While most pages within AntWiki are individually assembled by dedicated contributors, some pages, "AntWiki Reports", contain information compiled and synthesised from data harvested from other AntWiki pages. These Report pages are periodically updated, normally after a heavy edit session by an editor.
The data used in these reports are harvested and assembled into CSV files. These files are available directly from AntWiki, and include the following.
- List of valid genera (names in use) (tab-delimited text) (Date: 2023-03-05)
- List of invalid genera (names not in use) (tab-delimited text) (Date: 2023-03-05)
- List of valid species (names in use) (tab-delimited text) (Date: 2023-03-05)
- List of invalid species (names not in use) (tab-delimited text) (Date: 2023-03-05)

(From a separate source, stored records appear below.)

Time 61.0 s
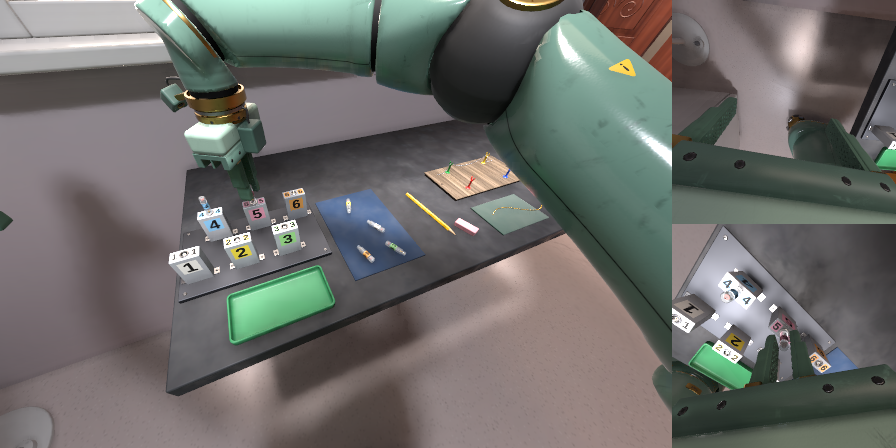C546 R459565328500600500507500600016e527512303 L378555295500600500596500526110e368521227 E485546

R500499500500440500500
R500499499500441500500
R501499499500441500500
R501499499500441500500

- Type specimen details (tab-delimited text) (Date: 2023-03-05)
- List of valid fossil genera (names in use) (tab-delimited text) (Date: 2022-12-16)
- List of valid fossil species (names in use) (tab-delimited text) (Date: 2023-03-05)
- World Distribution
- Distribution based on World Distribution Data (AntWiki Data (tab-delimited text)) (Date: 2014-11-17)
- Distribution based on Regional Taxon Lists (combined Regional Taxon Lists data (tab-delimited text)) (Date: 2023-03-05)
Data is harvested primarily from templates found on individual pages. Templates provide highly structured (and therefore predictable) data that can be parsed and interpreted relatively easily and reliably. In a few cases data is parsed directly from pages. This is only done when pages are relatively simple and have constant formatting across all relevant pages.
The resulting CSV files are imported into the relational database SQLite. This SQLite database is used by a set of relatively small Visual Studio C# modules to create text for each Report. Once complete, this text is uploaded to AntWiki, refreshing the existing pages with the latest information. The harvesting and compiling processes are automated and require minimal human interaction. At the same time, the harvesting process checks each page for errors and inconsistencies. When these are encountered the harvester stops with an error message, and does not continue until a human has corrected the error and restarted the harvester.
It should be noted that since Report pages are automatically updated, any changes made directly to these pages will be lost during the update process. Required changes should be made to the pages holding these data, primarily species pages and regional taxon list pages, rather than to the Report page itself.